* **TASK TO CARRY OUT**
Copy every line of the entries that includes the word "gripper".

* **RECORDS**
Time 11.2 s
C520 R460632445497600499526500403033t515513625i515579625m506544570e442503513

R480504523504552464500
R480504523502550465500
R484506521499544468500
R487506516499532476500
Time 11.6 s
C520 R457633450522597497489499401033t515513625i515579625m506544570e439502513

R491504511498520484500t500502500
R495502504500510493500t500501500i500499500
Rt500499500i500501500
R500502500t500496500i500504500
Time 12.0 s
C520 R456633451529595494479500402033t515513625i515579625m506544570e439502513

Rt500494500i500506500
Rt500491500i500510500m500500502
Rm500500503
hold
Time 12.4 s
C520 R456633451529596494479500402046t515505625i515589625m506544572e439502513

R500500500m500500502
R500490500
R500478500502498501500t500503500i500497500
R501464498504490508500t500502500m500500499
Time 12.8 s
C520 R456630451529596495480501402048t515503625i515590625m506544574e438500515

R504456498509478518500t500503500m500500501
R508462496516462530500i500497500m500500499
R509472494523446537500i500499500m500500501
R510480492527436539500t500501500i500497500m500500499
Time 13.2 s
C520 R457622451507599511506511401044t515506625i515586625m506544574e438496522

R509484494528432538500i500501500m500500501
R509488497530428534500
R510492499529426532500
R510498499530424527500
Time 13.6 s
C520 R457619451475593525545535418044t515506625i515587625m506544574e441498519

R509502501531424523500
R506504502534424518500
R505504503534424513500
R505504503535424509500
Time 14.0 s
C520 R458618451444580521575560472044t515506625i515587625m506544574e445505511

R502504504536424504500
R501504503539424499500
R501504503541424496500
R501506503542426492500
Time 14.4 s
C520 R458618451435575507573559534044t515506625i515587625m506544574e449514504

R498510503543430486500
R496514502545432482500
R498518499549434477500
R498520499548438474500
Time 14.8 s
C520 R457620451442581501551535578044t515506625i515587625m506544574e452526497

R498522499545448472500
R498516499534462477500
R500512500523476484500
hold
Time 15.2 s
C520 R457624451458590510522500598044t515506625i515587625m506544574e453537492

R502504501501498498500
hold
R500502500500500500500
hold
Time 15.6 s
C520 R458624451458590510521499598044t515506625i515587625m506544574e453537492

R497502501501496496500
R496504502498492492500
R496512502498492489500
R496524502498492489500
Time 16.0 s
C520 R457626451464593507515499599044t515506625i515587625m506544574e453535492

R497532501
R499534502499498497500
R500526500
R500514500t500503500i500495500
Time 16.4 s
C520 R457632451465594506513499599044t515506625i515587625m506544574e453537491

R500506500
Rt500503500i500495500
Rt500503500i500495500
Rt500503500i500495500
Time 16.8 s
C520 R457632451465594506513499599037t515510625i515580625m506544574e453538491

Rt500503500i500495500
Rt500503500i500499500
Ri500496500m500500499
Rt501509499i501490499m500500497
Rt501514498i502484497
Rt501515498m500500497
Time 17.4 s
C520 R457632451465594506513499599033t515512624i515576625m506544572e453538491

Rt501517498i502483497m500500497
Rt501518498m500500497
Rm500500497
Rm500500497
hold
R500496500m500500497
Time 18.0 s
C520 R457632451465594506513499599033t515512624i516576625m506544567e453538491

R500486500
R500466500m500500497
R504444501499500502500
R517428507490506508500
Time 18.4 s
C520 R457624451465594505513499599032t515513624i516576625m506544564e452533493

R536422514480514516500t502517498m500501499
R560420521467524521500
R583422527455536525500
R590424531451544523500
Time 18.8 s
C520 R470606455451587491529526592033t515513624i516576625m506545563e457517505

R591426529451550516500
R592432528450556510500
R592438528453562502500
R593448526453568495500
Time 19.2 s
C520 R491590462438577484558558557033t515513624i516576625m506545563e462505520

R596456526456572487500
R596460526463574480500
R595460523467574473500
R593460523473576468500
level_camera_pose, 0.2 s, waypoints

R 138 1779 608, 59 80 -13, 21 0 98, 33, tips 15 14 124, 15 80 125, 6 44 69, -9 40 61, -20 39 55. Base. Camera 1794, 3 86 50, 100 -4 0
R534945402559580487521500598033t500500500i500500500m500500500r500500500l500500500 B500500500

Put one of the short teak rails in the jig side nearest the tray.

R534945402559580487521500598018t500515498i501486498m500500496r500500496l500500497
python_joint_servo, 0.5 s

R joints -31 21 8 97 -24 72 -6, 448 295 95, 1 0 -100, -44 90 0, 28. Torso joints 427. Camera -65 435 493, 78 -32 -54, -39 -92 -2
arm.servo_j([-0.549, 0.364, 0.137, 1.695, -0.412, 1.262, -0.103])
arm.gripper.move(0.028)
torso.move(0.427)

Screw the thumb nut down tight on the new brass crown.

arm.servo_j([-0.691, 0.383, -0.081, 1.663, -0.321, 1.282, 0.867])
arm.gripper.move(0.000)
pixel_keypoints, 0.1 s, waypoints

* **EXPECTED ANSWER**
arm.gripper.move(0.028)
arm.gripper.move(0.000)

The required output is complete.